This is Big Gun Powder Storage. The man-made cave, built by 16th century Austrians beneath the Kalemegdan Fortress, began life as a warehouse for gunpowder - hence the name. Once it was cleaned out and excavations around Belgrade began to unearth Byzantine and Roman sarcophagi, gravestones and statues, it became a display room. A lapidarium. In 1999, modern Belgraders left their own mark on the space, re-purposing it into an illegal nightclub. Named "Big Gun Powder Storage," of course. Their fossilized chewing gum spot the floor. This was the third stop on our tour of "Underground Belgrade," and our guide had finally gotten the full attention of 9 groggy Brits who'd been up until 8am clubbing on a boat in the Danube. Beer in hand, they were (admirably) surviving. "This was the greatest club in the world," he told them, "the DJ would play right on this 2,000 year old altar!" You can imagine the acoustics.
Belgrade is situated right where the mighty Danube meets the Sava and the Balkan mountains meet the vast Pannonian Plain. It's an ideal place for a city, except for the fact that everyone else is going to think so, too. Even a layman like me can figure out that there are two ways to defend yourself from invasion. You either position yourself at the highest point possible or burrow underground. With Belgrade positioned as it is, its back up against the mountains, the two great rivers 383 feet below and layers of easy to carve limestone beneath, they were able to do both. As a result, there are miles and miles of tunnels, bunkers, dungeons, posts and cellars below the city of Belgrade. There's a labyrinth of over 1,000 years of subterranean war strategy that remains mostly undiscovered.
Nowadays, this is the only type of warfare going on below the city, beneath Cirila i Metodija Park. We'd walked down one of many stairways marked "Underground" in that familiar gothic font mimicking Paris' "Metropolitain" signs and found dozens of computer gaming rooms. Some wore headsets, all were engaged in some sort of battle that kept them glued to their seats and screens in these virtual underground command stations. This is the site of the first and only subway station built in Belgrade. The plans for the underground railway had been grand, but were quickly interrupted. It was 1995 and people were about to have more pressing reasons to go underground than building an expensive subway system.

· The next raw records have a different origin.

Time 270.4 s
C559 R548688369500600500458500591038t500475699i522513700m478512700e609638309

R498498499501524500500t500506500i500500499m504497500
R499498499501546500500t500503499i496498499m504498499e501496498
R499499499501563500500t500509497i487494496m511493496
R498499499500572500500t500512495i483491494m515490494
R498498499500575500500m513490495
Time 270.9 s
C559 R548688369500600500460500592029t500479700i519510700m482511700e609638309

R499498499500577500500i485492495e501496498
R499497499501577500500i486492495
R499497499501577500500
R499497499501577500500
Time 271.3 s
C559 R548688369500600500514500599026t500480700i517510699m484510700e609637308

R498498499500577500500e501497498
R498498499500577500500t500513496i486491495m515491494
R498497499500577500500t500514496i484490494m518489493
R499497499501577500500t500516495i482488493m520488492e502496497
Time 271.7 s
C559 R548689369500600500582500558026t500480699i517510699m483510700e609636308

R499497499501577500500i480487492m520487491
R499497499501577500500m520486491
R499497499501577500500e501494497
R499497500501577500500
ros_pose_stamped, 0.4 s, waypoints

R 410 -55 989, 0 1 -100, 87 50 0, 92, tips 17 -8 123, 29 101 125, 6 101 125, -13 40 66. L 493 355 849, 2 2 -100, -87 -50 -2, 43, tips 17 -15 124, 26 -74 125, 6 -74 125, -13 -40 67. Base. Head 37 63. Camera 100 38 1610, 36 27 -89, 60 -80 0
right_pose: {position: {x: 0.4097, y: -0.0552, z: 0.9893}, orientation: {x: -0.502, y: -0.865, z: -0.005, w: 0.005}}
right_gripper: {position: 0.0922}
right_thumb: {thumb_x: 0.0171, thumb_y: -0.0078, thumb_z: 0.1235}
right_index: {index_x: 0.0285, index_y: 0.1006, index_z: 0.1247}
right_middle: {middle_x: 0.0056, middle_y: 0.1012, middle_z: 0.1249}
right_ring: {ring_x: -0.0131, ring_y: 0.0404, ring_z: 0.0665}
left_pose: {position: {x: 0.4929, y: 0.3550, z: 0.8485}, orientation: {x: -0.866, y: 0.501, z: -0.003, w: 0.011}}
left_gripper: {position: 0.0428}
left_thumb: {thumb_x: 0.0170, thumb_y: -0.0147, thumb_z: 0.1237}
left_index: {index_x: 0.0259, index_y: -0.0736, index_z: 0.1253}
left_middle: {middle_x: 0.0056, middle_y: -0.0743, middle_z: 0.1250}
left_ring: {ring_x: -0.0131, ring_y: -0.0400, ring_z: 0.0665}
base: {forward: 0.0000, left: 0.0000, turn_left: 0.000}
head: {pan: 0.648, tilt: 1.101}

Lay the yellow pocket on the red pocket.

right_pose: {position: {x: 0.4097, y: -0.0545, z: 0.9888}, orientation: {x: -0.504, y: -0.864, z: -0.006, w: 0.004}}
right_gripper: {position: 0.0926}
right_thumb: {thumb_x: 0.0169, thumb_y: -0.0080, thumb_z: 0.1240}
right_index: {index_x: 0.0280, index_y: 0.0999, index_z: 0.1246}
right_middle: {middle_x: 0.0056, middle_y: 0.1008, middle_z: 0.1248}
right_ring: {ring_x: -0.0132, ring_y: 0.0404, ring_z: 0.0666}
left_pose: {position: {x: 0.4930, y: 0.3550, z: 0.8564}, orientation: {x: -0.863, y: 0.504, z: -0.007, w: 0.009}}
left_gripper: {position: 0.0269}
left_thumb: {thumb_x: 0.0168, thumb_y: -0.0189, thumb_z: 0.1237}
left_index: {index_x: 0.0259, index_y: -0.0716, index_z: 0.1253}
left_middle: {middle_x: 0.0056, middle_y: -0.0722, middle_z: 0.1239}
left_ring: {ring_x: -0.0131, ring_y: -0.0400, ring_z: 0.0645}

Vuk's Statue Station, as it is called, is a big ole white elephant. It looks and feels exactly like a subway station, the metallic walls, public benches, signs pointing to the platform and the bathrooms. These days, the escalators drop you down to a platform that's being utilized as a stop on the Zemun - Pancevo train. I'm not exactly sure how that works, but we had to run up a down escalator when a guard informed us that only ticket-holders could descend. When we mentioned the experience to some locals over dinner that evening, there was some miscommunication. This led to the suggestion that we should look into an "Underground Belgrade" tour if we wanted to see the system of passageways beneath the city.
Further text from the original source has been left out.